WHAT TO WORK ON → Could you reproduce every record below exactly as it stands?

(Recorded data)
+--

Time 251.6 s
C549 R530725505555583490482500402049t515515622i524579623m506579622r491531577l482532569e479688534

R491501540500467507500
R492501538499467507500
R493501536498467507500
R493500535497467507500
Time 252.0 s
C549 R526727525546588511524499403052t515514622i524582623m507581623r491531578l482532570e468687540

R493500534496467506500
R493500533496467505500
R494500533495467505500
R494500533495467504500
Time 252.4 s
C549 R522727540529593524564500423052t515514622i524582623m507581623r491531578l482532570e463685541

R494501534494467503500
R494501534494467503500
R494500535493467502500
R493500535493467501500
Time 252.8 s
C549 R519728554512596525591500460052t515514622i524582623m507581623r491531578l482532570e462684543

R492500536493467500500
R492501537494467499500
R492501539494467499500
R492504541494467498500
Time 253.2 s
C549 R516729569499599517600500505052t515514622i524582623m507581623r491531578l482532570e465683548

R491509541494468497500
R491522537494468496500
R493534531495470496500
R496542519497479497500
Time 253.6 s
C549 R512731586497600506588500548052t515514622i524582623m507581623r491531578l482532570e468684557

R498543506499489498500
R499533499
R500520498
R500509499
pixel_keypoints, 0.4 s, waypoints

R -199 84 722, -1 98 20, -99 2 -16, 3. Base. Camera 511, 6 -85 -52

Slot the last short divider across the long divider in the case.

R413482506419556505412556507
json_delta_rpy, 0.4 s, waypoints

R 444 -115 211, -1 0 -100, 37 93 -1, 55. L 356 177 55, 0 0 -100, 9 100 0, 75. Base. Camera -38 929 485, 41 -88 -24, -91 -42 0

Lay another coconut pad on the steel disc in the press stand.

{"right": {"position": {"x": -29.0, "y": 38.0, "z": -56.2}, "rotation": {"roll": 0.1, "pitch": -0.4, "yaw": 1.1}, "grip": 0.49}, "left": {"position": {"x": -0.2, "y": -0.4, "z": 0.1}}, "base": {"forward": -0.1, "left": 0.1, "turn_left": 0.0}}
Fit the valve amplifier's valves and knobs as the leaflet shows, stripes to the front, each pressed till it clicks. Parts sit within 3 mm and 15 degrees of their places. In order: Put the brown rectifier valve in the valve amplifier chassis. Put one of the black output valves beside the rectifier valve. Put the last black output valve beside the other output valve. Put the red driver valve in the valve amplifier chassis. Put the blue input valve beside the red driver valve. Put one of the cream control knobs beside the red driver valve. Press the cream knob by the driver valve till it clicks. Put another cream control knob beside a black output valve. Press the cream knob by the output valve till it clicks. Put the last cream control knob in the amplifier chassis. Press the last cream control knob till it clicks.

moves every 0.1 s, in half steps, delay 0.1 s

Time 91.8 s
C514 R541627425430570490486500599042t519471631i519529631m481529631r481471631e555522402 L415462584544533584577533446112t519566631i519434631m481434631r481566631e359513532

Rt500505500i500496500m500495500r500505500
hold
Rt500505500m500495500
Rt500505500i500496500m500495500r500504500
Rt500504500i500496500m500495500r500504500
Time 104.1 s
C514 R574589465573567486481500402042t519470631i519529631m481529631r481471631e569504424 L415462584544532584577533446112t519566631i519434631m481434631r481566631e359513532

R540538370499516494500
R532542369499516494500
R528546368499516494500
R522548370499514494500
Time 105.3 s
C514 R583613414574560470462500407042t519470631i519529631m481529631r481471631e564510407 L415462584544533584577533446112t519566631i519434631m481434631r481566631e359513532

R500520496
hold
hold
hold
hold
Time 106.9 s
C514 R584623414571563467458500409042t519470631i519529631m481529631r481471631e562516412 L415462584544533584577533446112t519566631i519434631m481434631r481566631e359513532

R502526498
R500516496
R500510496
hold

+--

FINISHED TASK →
Time 251.6 s
C549 R530725505555583490482500402049t515515622i524579623m506579622r491531577l482532569e479688534

R491501540500467507500
R492501538499467507500
R493501536498467507500
R493500535497467507500
Time 252.0 s
C549 R526727525546588511524499403052t515514622i524582623m507581623r491531578l482532570e468687540

R493500534496467506500
R493500533496467505500
R494500533495467505500
R494500533495467504500
Time 252.4 s
C549 R522727540529593524564500423052t515514622i524582623m507581623r491531578l482532570e463685541

R494501534494467503500
R494501534494467503500
R494500535493467502500
R493500535493467501500
Time 252.8 s
C549 R519728554512596525591500460052t515514622i524582623m507581623r491531578l482532570e462684543

R492500536493467500500
R492501537494467499500
R492501539494467499500
R492504541494467498500
Time 253.2 s
C549 R516729569499599517600500505052t515514622i524582623m507581623r491531578l482532570e465683548

R491509541494468497500
R491522537494468496500
R493534531495470496500
R496542519497479497500
Time 253.6 s
C549 R512731586497600506588500548052t515514622i524582623m507581623r491531578l482532570e468684557

R498543506499489498500
R499533499
R500520498
R500509499
pixel_keypoints, 0.4 s, waypoints

R -199 84 722, -1 98 20, -99 2 -16, 3. Base. Camera 511, 6 -85 -52

Slot the last short divider across the long divider in the case.

R413482506419556505412556507
json_delta_rpy, 0.4 s, waypoints

R 444 -115 211, -1 0 -100, 37 93 -1, 55. L 356 177 55, 0 0 -100, 9 100 0, 75. Base. Camera -38 929 485, 41 -88 -24, -91 -42 0

Lay another coconut pad on the steel disc in the press stand.

{"right": {"position": {"x": -29.0, "y": 38.0, "z": -56.2}, "rotation": {"roll": 0.1, "pitch": -0.4, "yaw": 1.1}, "grip": 0.49}, "left": {"position": {"x": -0.2, "y": -0.4, "z": 0.1}}, "base": {"forward": -0.1, "left": 0.1, "turn_left": 0.0}}
Fit the valve amplifier's valves and knobs as the leaflet shows, stripes to the front, each pressed till it clicks. Parts sit within 3 mm and 15 degrees of their places. In order: Put the brown rectifier valve in the valve amplifier chassis. Put one of the black output valves beside the rectifier valve. Put the last black output valve beside the other output valve. Put the red driver valve in the valve amplifier chassis. Put the blue input valve beside the red driver valve. Put one of the cream control knobs beside the red driver valve. Press the cream knob by the driver valve till it clicks. Put another cream control knob beside a black output valve. Press the cream knob by the output valve till it clicks. Put the last cream control knob in the amplifier chassis. Press the last cream control knob till it clicks.

moves every 0.1 s, in half steps, delay 0.1 s

Time 91.8 s
C514 R541627425430570490486500599042t519471631i519529631m481529631r481471631e555522402 L415462584544533584577533446112t519566631i519434631m481434631r481566631e359513532

Rt500505500i500496500m500495500r500505500
hold
Rt500505500m500495500
Rt500505500i500496500m500495500r500504500
Rt500504500i500496500m500495500r500504500
Time 104.1 s
C514 R574589465573567486481500402042t519470631i519529631m481529631r481471631e569504424 L415462584544532584577533446112t519566631i519434631m481434631r481566631e359513532

R540538370499516494500
R532542369499516494500
R528546368499516494500
R522548370499514494500
Time 105.3 s
C514 R583613414574560470462500407042t519470631i519529631m481529631r481471631e564510407 L415462584544533584577533446112t519566631i519434631m481434631r481566631e359513532

R500520496
hold
hold
hold
hold
Time 106.9 s
C514 R584623414571563467458500409042t519470631i519529631m481529631r481471631e562516412 L415462584544533584577533446112t519566631i519434631m481434631r481566631e359513532

R502526498
R500516496
R500510496
hold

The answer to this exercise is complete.